A valid example with a few fields populated may look like so:

ARCHZBM_NET_CLIENT_IP='10.10.10.2'
ARCHZBM_NET_GATEWAY_IP='10.10.10.1'
ARCHZBM_NET_NETMASK='255.255.255.0'
ARCHZBM_NET_DEVICE='eth0'
ARCHZBM_NET_AUTOCONF='none'

Note that in this example ARCHZBM_NET_SERVER_IP and ARCHZBM_NET_HOSTNAME are left unassigned.

It'll add the following ip= instruction to your Kernel Command Line:

ip=10.10.10.2::10.10.10.1:255.255.255.0::eth0:none

This is also valid and will configure eth0 via DHCP:

ARCHZBM_NET_DEVICE='eth0'
ARCHZBM_NET_AUTOCONF='dhcp'

In ZFSBootMenu the device names that go into ARCHZBM_NET_DEVICE are raw unchanged kernel device names such as eth0. If you're unsure which device name to use in your Arch Linux live CD ISO image check dmesg output. During boot typically a kernel module will first assign the raw kernel device name then later systemd will enforce Predictable Network Interface Names.

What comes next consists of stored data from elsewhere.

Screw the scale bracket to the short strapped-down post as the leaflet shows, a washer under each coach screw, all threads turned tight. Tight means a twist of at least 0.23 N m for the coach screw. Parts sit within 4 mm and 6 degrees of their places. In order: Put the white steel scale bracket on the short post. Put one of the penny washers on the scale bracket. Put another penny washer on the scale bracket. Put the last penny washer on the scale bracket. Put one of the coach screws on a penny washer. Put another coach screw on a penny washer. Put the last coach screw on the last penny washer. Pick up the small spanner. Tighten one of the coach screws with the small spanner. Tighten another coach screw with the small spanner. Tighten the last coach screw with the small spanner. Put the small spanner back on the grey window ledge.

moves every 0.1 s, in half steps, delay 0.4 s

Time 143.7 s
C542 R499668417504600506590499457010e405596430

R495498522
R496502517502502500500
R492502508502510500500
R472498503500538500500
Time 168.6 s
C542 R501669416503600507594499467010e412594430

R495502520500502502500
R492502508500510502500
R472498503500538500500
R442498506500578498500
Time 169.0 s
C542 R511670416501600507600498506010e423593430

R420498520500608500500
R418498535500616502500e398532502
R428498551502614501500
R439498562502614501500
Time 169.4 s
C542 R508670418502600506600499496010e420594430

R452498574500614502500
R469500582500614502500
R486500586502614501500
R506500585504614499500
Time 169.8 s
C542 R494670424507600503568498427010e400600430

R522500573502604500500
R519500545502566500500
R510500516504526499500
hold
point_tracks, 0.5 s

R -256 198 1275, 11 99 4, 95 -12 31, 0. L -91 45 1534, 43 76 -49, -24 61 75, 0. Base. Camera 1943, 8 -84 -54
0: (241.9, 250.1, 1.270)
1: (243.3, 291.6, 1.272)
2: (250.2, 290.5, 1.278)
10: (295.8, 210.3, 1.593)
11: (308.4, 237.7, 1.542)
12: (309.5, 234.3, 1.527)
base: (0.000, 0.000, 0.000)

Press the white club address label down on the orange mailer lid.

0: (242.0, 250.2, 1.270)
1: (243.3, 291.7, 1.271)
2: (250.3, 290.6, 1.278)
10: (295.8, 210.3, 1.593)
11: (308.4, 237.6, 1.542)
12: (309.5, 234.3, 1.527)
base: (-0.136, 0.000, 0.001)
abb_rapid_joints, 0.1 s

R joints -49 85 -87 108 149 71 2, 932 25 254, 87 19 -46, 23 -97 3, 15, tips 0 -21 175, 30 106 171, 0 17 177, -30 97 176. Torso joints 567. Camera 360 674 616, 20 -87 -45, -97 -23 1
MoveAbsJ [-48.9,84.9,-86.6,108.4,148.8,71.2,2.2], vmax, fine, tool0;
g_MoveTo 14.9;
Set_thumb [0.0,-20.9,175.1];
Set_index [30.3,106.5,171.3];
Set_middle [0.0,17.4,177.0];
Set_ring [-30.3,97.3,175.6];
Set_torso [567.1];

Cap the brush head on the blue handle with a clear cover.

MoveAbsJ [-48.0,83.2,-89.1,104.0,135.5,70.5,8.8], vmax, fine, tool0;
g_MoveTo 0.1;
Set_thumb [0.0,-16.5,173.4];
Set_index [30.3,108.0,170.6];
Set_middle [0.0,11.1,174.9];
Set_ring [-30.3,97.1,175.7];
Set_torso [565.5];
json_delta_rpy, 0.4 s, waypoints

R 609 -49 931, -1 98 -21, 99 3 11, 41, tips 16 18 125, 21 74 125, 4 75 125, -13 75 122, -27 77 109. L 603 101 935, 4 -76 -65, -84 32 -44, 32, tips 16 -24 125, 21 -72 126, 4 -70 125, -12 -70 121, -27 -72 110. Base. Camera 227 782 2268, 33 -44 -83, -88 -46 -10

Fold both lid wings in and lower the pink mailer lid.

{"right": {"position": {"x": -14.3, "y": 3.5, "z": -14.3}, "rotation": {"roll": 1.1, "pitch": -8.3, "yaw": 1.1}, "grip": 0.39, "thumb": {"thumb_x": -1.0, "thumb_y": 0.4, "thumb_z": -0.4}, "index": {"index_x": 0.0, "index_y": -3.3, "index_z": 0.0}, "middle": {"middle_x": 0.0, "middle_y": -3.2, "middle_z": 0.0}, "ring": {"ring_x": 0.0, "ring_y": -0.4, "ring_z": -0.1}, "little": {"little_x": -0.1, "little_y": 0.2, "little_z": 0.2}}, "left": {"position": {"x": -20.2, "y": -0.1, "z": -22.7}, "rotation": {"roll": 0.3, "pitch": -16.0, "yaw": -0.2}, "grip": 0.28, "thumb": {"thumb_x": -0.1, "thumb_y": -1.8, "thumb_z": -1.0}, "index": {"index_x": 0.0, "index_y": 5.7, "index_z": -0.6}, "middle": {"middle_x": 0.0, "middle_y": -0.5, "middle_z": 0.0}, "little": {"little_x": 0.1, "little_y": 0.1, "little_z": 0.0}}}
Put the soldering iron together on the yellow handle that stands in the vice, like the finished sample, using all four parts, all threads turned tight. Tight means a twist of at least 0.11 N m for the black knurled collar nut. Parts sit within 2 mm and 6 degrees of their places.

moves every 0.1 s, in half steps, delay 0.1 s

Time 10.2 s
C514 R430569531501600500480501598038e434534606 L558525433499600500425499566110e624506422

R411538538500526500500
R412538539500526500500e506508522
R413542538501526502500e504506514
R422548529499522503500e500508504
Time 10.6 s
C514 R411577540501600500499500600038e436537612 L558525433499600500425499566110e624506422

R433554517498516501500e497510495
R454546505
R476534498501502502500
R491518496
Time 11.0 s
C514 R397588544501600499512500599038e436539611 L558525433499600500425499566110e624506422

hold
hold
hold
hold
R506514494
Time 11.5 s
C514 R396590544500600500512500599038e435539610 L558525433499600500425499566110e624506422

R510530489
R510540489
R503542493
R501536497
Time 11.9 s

In dmesg | grep on a physical PC with an MSI B550-A Pro mainboard from 2020 that comes with one onboard Realtek RTL8111H network adapter governed by the Realtek RTL-8169 Gigabit Ethernet driver from the r8169 kernel module you will for example see:
# dmesg -T | grep eth
[time] r8169 0000:2a:00.0 eth0: RTL8168h/8111h, 04:7c:16:00:01:02, XID 541, IRQ 95
[time] r8169 0000:2a:00.0 eth0: jumbo features [frames: 9194 bytes, tx checksumming: ko]
[time] r8169 0000:2a:00.0 enp42s0: renamed from eth0
Notice how a Predictable Network Interface Name comes in on line 3. What you need here is the eth0 part.

SSH

If you want networking indicated by the fact that at least one of the ARCHZBM_NET_* variables is set or one of the ARCHZBM_SSH_* vars we assume that you want an SSH daemon as well. This comes in the form of a dropbear daemon with minimal configurability. Use the following variables to define Dropbear's behavior.

ARCHZBM_SSH_PORT='22'
ARCHZBM_SSH_KEEPALIVE_INTVL='1'
ARCHZBM_SSH_AUTH_KEYS=''

In ARCHZBM_SSH_PORT you specify Dropbear's listening port, this defaults to 22 if unconfigured or set to an empty string. With ARCHZBM_SSH_KEEPALIVE_INTVL you define at which interval Dropbear will send keepalive messages to an SSH client through the SSH connection. This defaults to 1 as in every 1 second a keepalive message is sent. Per man 8 dropbear a value of 0 disables Dropbear sending keepalive messages. We suggest to leave this on and to keep the interval short, see SSH in ZFSBootMenu for how to work with this.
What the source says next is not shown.